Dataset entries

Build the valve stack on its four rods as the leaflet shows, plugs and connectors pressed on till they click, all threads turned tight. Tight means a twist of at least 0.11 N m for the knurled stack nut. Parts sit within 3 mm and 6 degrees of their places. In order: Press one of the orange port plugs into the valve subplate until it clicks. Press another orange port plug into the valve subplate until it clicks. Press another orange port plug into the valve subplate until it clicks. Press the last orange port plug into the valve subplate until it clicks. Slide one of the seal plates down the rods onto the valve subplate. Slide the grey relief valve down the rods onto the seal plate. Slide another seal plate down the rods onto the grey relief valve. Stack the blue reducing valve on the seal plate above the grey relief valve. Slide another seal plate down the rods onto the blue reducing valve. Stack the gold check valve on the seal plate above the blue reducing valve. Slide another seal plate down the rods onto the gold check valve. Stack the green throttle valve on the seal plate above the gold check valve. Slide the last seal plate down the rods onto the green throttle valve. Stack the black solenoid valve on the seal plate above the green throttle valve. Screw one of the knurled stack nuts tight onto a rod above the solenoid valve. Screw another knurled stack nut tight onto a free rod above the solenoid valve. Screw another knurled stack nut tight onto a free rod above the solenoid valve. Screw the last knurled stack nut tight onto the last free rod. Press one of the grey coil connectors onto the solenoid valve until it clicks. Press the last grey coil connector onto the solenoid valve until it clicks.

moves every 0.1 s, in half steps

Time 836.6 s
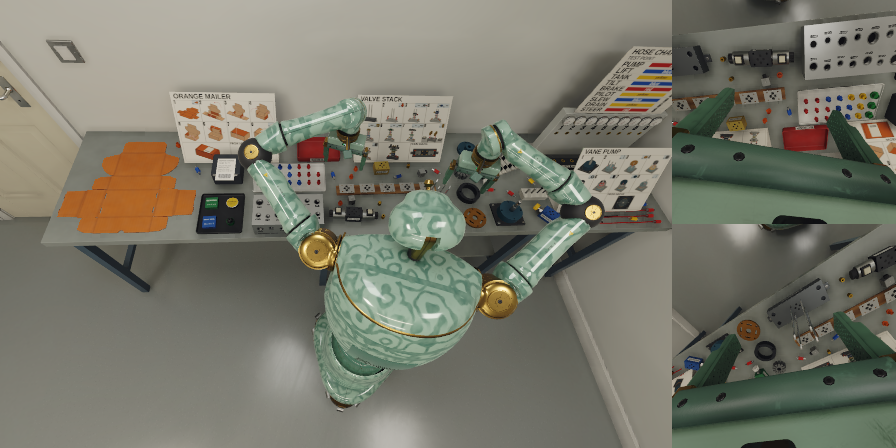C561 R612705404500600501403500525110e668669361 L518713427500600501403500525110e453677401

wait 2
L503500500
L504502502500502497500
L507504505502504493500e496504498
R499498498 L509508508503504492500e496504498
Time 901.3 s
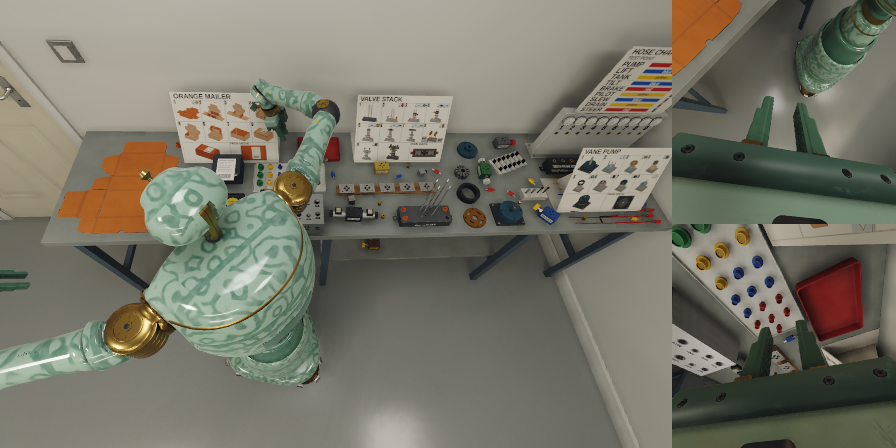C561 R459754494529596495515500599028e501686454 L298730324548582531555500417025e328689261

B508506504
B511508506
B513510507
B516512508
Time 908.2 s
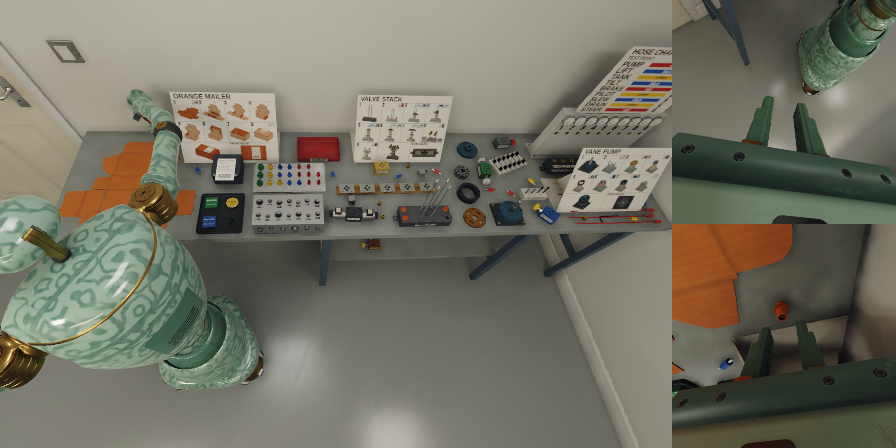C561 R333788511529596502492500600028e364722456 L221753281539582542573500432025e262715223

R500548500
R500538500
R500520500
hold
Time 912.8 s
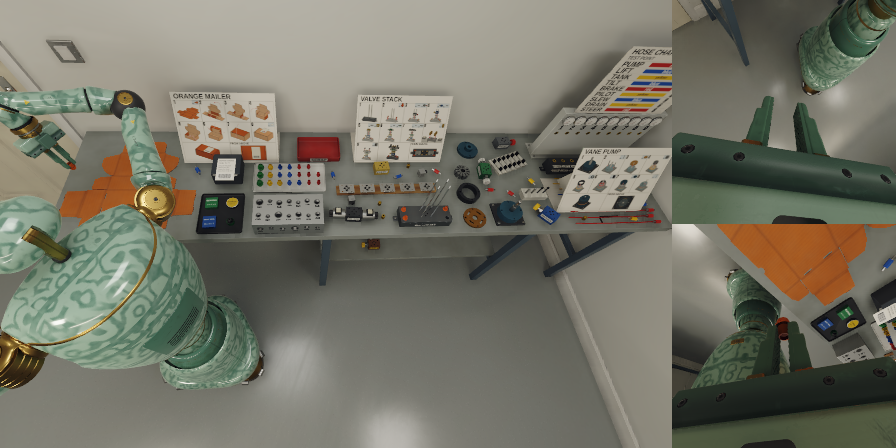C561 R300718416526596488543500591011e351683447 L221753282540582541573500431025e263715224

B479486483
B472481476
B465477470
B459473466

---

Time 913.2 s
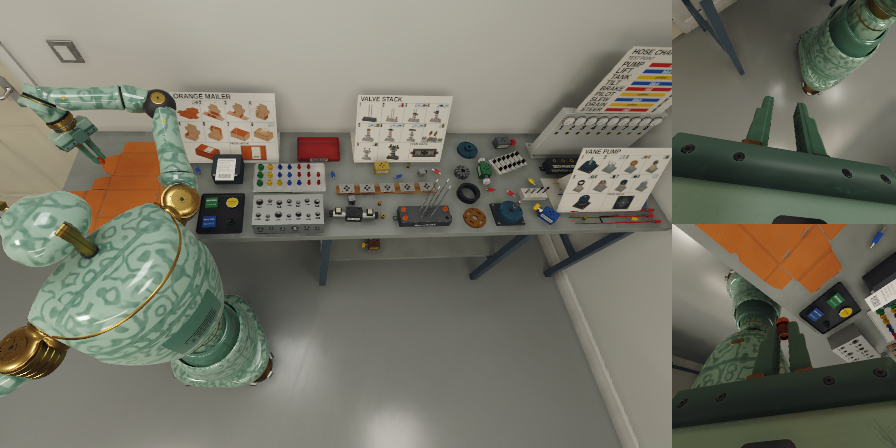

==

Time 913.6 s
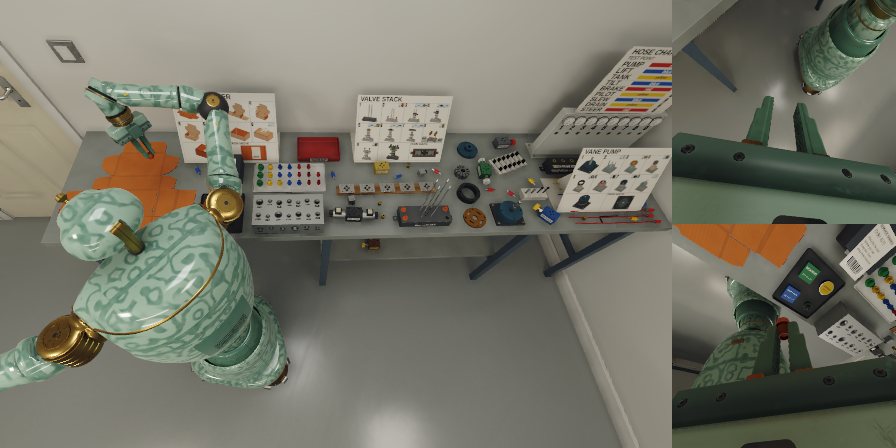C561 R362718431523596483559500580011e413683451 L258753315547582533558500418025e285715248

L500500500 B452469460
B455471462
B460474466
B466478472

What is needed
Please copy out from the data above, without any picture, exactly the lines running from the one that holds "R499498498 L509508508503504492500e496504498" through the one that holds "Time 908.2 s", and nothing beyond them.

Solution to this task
R499498498 L509508508503504492500e496504498
Time 901.3 s
C561 R459754494529596495515500599028e501686454 L298730324548582531555500417025e328689261

B508506504
B511508506
B513510507
B516512508
Time 908.2 s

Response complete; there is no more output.